Ultimately, even with their support, I was the only one who could decide how, when, and if I was dealing with my issues.

It’s pretty common for people to talk about self-acceptance and self-love, and these things are great! The dialogue about body positivity paired with doing what is healthy for you (not everyone’s bodies are the same or need the same things) is so incredibly important, and I cannot express how proud I am of all of the brave people who are championing these ideas and lifestyles.

Yet, there is this intersection of mental health and what we can broadly term ‘body image/bodily health issues’ that is not as comfortably delved into beyond the standard catalog of ‘eating disorders’.

This intersection forms a chasm in our dialogue where things like BDD, Trichotillomania, excoriation disorder, and similar disorders remain quietly taboo.

The duress I felt while planning my wedding and the hatred I experienced for the flaws I fixated on in my appearance made life difficult for me. I started to reach out to other people. I realized that when I shared my experiences with other sufferers it not only helped me to understand what I was going through, but it also helped them make sense of their own experiences. At the same time, reaching out to people brought on the intense realization that quite a few people were completely unaware of BDD, and were having trouble understanding what I was talking about. The inability to be understood made me feel ashamed.

Let’s talk about it, please. Any chance we have of reducing shame and increasing awareness is worthwhile.
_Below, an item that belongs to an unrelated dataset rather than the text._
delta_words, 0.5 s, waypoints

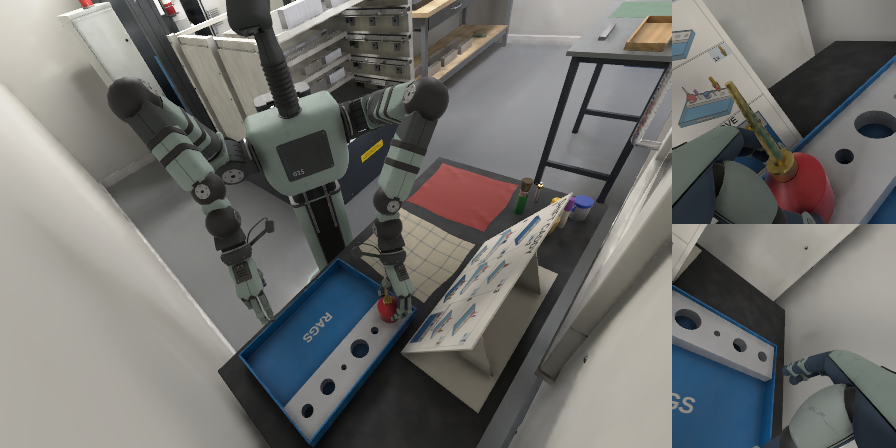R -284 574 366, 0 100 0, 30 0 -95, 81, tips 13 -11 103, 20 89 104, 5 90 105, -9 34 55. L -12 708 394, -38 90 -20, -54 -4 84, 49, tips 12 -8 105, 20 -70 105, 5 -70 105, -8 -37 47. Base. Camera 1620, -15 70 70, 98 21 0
I may not be at all qualified, all I can really speak about are my own experiences, but I don’t think that silence is helping. If you have BDD or are experiencing anything similar, or even if you are just trying to understand challenges like these, please start dialogues, and not just on mental health blogs or body image forums- make these dialogues mainstream, talk about it with your friends over coffee, mention something at a cocktail party in mixed company.

I have to believe that people living with issues like these, undetected to the untrained eye, can find ways to be comfortable sharing their stories and accessing resources. Of course, starting dialogues isn’t always easy, and maybe it’s just not something certain people can begin to consider right now, so mostly I just need to encourage everyone to remember that many people around you are dealing with far more than you realize. Please be sensitive to those around you, be good to yourselves, and be good to one another.